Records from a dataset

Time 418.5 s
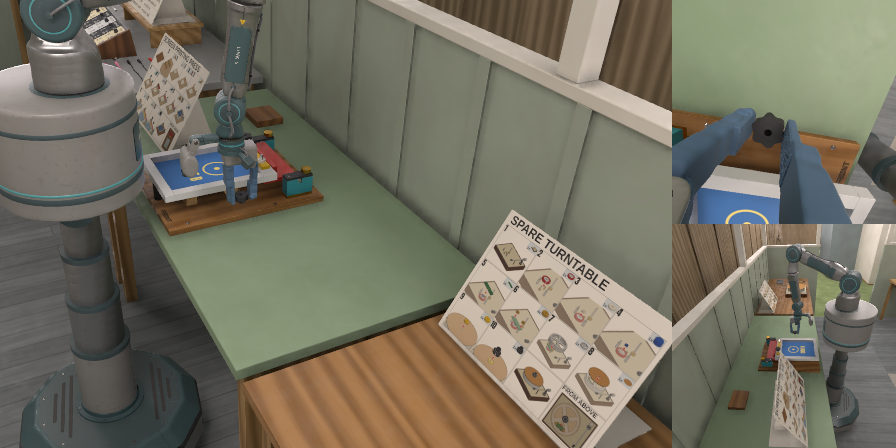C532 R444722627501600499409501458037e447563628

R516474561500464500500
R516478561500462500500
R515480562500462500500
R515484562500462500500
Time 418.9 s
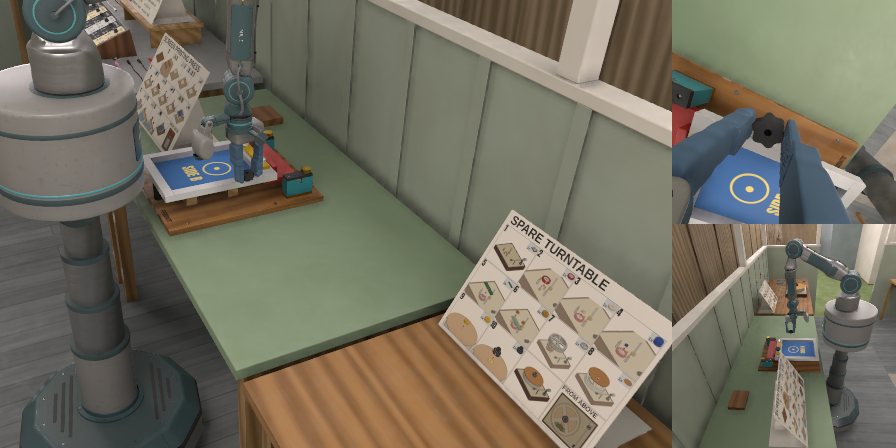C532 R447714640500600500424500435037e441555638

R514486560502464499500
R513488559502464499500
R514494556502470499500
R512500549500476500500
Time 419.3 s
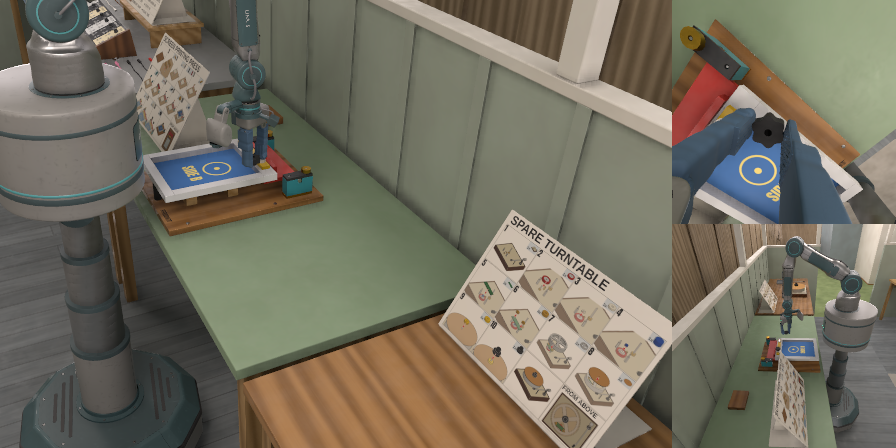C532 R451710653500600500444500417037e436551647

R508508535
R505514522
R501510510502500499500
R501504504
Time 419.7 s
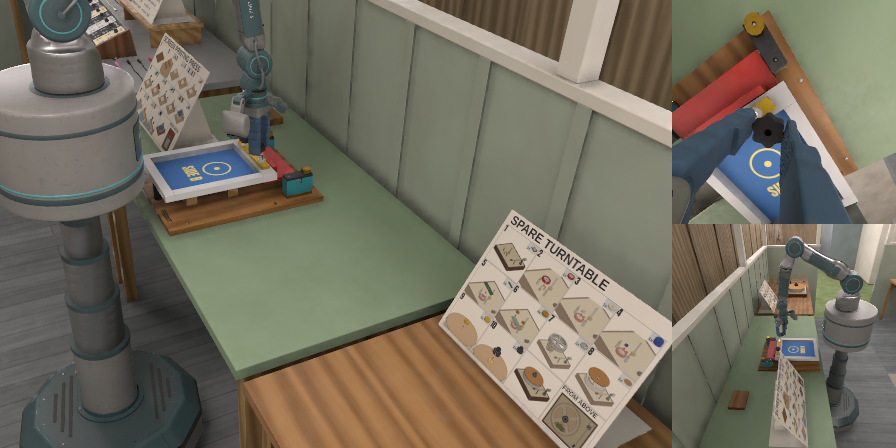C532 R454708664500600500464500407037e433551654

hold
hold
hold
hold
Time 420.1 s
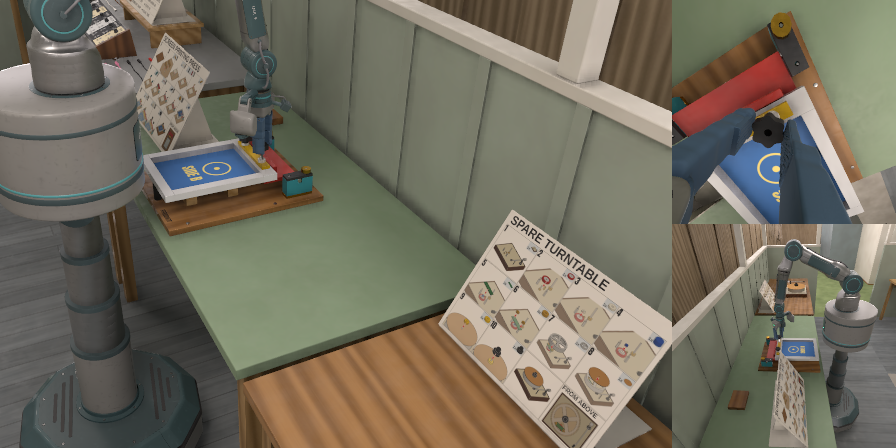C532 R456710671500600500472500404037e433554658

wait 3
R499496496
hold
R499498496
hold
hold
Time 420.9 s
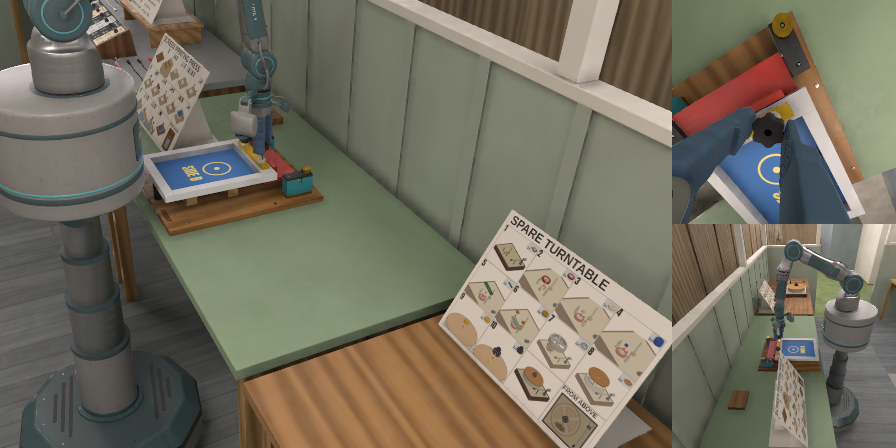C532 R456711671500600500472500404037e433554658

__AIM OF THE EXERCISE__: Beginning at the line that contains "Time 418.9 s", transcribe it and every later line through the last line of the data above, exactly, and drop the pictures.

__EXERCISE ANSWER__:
Time 418.9 s
C532 R447714640500600500424500435037e441555638

R514486560502464499500
R513488559502464499500
R514494556502470499500
R512500549500476500500
Time 419.3 s
C532 R451710653500600500444500417037e436551647

R508508535
R505514522
R501510510502500499500
R501504504
Time 419.7 s
C532 R454708664500600500464500407037e433551654

hold
hold
hold
hold
Time 420.1 s
C532 R456710671500600500472500404037e433554658

wait 3
R499496496
hold
R499498496
hold
hold
Time 420.9 s
C532 R456711671500600500472500404037e433554658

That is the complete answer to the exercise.